Kenzo melihat Daffa dan tersenyum lalu...


Brak !!!


Kenzo pingsan.


🌸🌸🌸🌸


"Kursi makin lama makin antik, kalau kamu makin lama makin cantik sayangku." Ucap Daffi saat melihat Viona sedang duduk di dekat halte setelah mengantar pesanan terkahir.


Viona hanya melihat sekilas lalu berniat pergi, tapi Daffi segera memegang tangan Viona.


" Maaf, aku harus pulang dan sebaiknya kamu harus menjaga sikap agar tidak ada hati yang terluka karena salah paham."


" Apa maksud mu?"


" Sudahlah Daffi, aku tahu kamu sudah bahagia dengan Lala. Jadi tidak perlu lagi datang dan menemuiku."


"Seandainya kamu jadi maling, aku akan jadi hansipnya. Iya, karena sampai kapan pun aku akan ngejar-ngejar kamu." Ucap Daffi sambil bersiap mengejar Viona yang sudah meninggalkan Daffi.


Sesampainya di rumah, Viona yang tahu bahwa Daffi mengikuti nya segera masuk ke dalam rumah dan ketika Viona akan menutup pintu, Daffi menahan nya.

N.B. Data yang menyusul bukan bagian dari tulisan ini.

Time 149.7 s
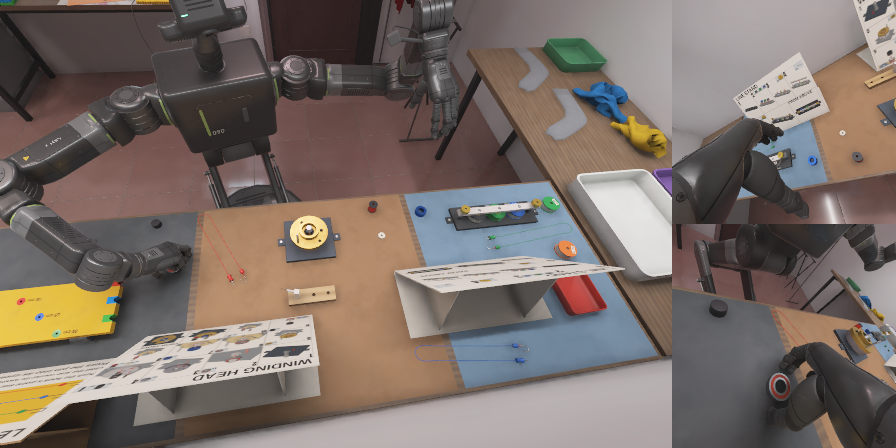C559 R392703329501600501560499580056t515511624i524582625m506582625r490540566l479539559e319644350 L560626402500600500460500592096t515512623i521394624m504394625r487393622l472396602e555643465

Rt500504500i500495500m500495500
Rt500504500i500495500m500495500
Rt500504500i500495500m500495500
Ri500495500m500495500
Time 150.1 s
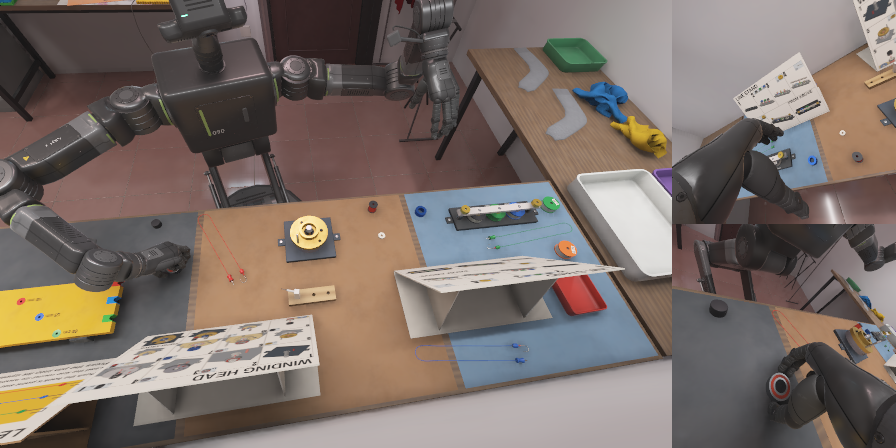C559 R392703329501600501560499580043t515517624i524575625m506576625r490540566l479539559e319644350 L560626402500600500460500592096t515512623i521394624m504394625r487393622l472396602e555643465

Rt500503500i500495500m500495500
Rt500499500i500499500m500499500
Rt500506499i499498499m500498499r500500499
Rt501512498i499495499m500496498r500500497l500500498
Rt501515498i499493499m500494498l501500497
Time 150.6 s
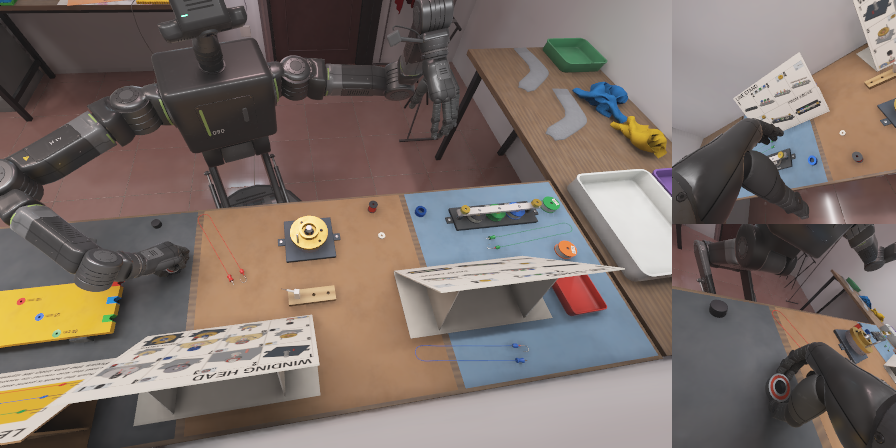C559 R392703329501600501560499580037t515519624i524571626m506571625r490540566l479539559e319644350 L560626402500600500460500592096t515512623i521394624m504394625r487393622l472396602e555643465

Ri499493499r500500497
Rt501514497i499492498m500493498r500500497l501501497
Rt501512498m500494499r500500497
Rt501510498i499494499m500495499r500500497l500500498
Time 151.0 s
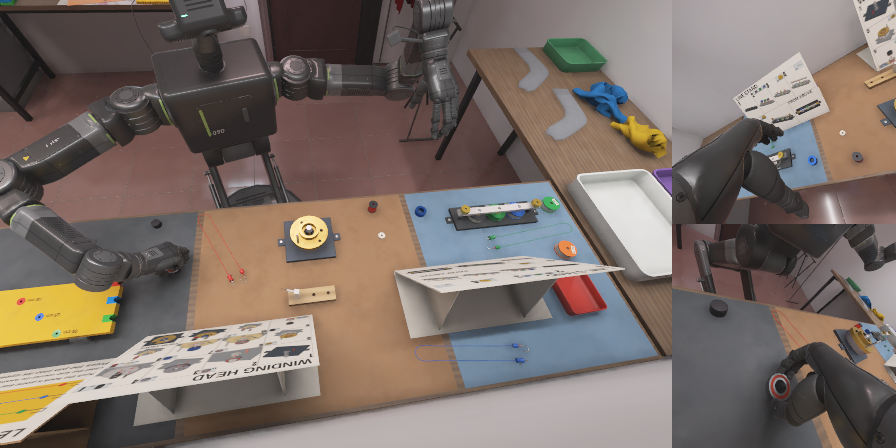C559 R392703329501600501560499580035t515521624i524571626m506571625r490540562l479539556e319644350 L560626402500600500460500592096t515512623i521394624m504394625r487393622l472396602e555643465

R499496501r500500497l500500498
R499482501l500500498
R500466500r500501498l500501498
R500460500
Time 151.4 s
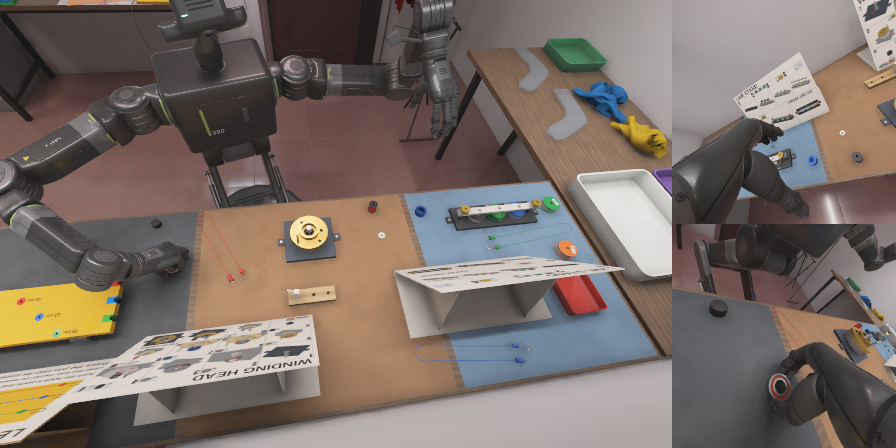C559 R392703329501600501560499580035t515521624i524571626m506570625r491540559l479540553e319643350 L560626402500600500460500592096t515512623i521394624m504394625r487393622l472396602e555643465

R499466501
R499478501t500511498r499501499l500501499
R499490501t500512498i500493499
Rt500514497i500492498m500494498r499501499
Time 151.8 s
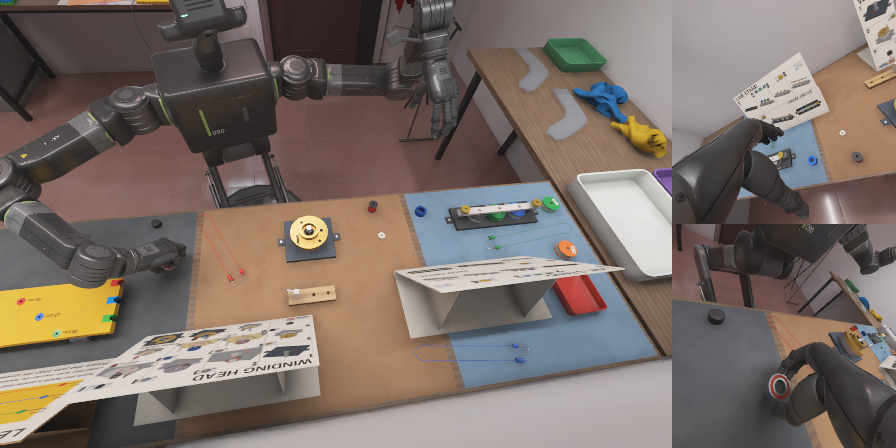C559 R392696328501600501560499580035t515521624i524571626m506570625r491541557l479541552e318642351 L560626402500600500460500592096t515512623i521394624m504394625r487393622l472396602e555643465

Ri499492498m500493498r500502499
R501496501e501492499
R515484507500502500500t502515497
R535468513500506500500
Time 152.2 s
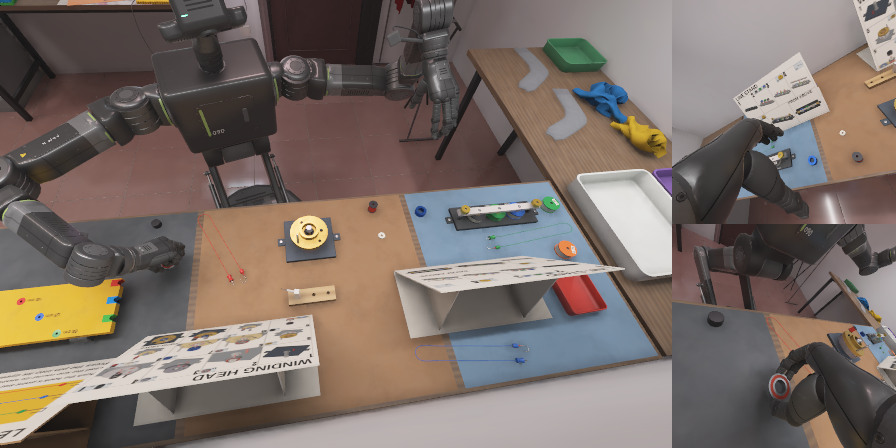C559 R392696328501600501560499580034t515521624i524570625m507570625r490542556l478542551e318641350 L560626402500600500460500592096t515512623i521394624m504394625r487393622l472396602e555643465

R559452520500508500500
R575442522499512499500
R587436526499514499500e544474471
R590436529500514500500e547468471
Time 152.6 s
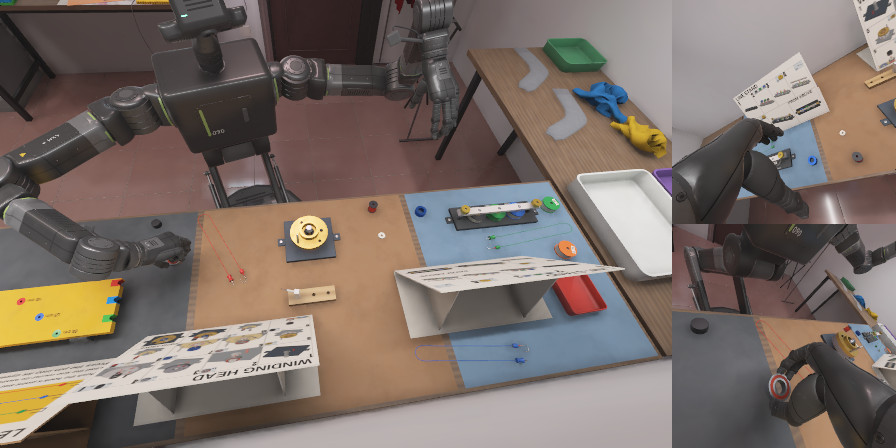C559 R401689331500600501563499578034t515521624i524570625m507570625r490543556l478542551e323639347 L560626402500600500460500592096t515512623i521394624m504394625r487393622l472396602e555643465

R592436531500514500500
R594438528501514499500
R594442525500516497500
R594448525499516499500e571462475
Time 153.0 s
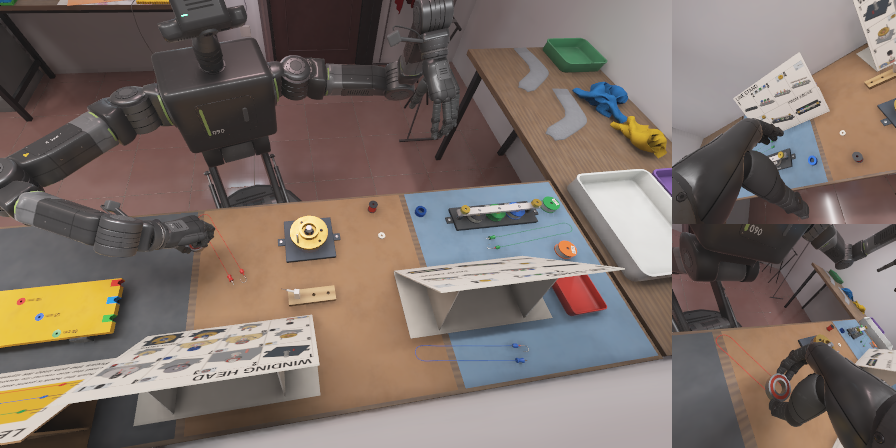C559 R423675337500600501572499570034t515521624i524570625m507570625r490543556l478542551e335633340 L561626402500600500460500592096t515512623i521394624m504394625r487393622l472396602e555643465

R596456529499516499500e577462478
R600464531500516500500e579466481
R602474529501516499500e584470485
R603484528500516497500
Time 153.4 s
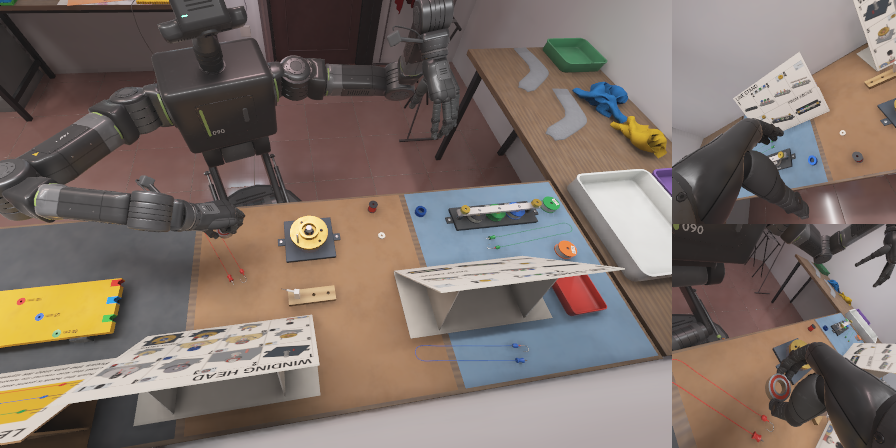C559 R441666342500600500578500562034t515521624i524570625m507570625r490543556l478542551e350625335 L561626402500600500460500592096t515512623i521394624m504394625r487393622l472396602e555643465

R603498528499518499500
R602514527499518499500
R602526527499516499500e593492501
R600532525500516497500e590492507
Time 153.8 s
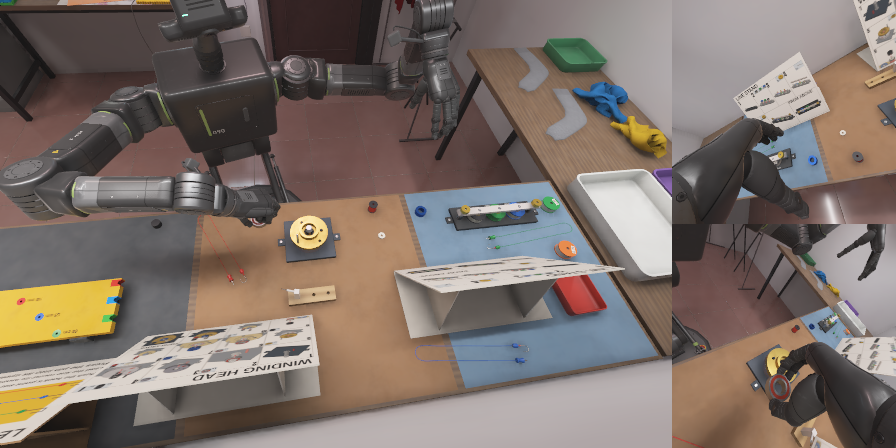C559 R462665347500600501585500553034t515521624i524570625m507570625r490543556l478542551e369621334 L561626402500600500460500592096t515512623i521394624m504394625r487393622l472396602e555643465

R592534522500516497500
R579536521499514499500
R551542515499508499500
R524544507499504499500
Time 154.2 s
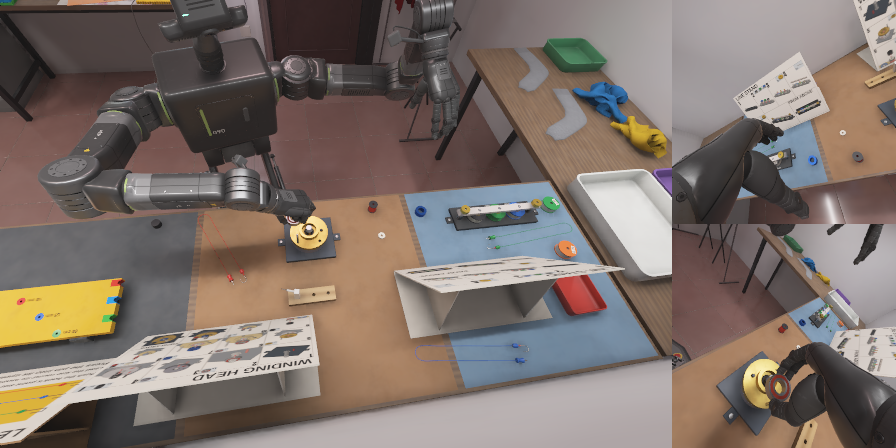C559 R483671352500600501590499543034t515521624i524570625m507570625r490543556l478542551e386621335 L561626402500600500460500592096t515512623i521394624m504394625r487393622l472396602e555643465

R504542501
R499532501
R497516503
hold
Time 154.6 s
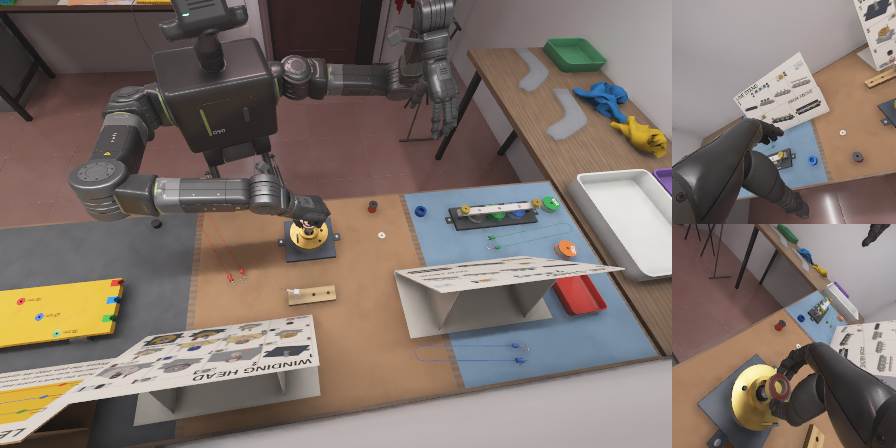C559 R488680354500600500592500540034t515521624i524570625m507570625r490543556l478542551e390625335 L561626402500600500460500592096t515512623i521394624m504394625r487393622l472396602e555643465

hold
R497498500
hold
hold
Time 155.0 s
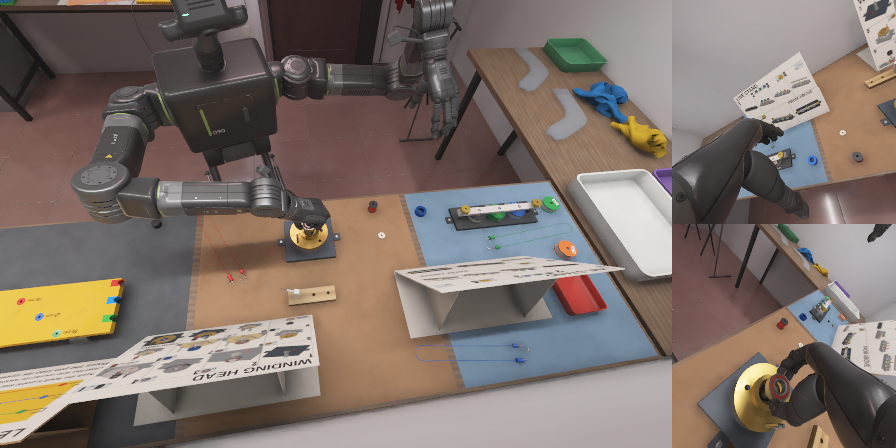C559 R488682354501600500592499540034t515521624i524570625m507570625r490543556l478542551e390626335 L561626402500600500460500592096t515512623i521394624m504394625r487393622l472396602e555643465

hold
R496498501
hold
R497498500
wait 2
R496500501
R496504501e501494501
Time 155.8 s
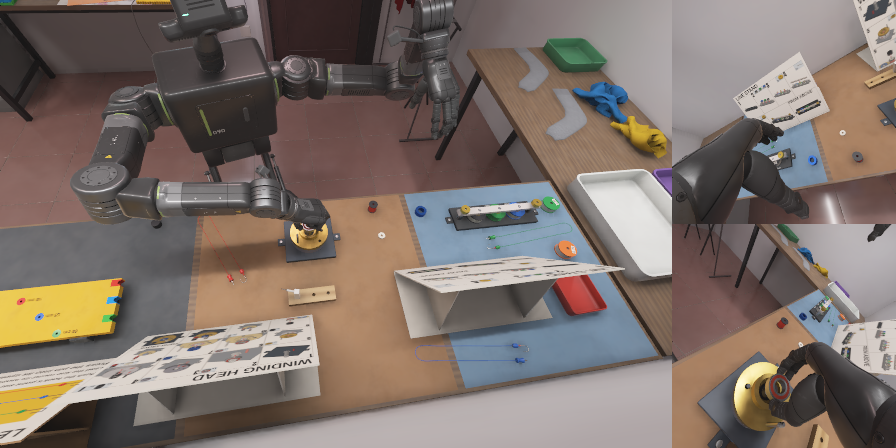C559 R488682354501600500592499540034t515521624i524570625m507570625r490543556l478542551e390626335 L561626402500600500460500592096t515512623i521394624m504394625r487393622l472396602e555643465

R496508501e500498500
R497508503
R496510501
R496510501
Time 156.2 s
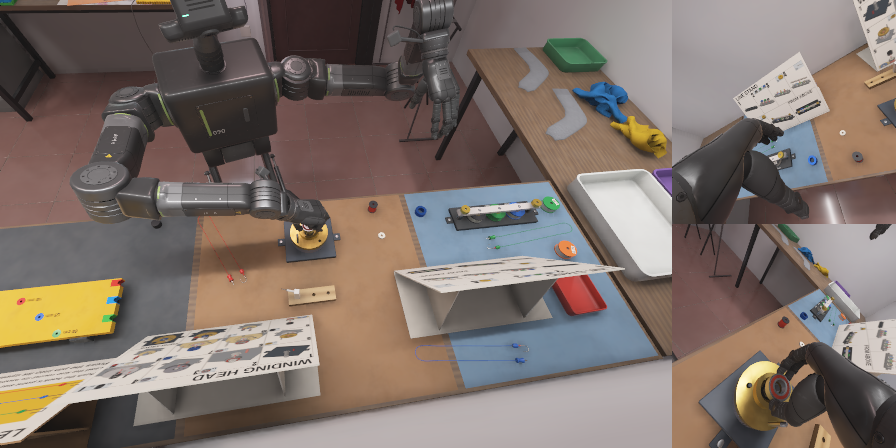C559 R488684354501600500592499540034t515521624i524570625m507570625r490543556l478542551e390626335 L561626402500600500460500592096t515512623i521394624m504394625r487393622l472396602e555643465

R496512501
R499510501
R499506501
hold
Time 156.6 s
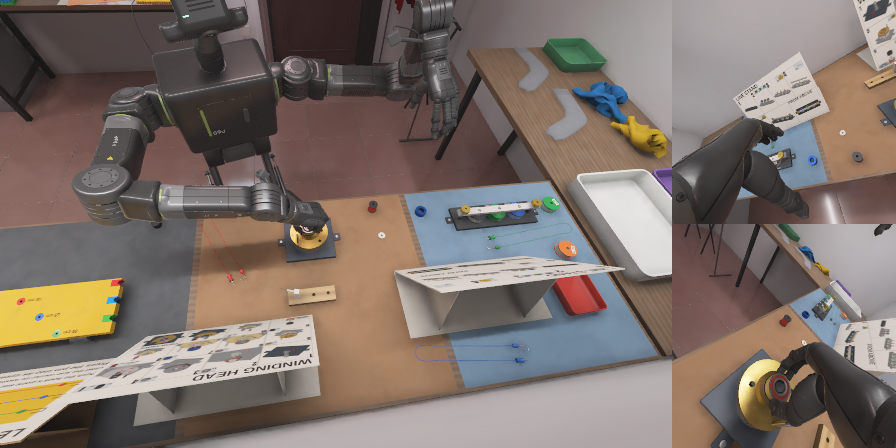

" Viona, ada apa denganmu?"


" Kamu yang ada apa. Kenapa kamu muncul lagi di hadapan ku?"


" Itu karena aku sudah siap untuk menjadikan mu milikku satu satunya.."


Deg !!!


Viona melihat Daffi sekilas lalu mengalihkan pandangan ke arah lain.


"Sejak kenal kamu berat badanku nambah terus. Karena buat aku kamu tuh berat, berat untuk dilupain dan ditinggalin." Ucap Daffi.


"Ibarat sebuah jam, kamu itu baterainya. Soalnya hanya kamu yang mampu membuat jarum-jarum cintaku berputar."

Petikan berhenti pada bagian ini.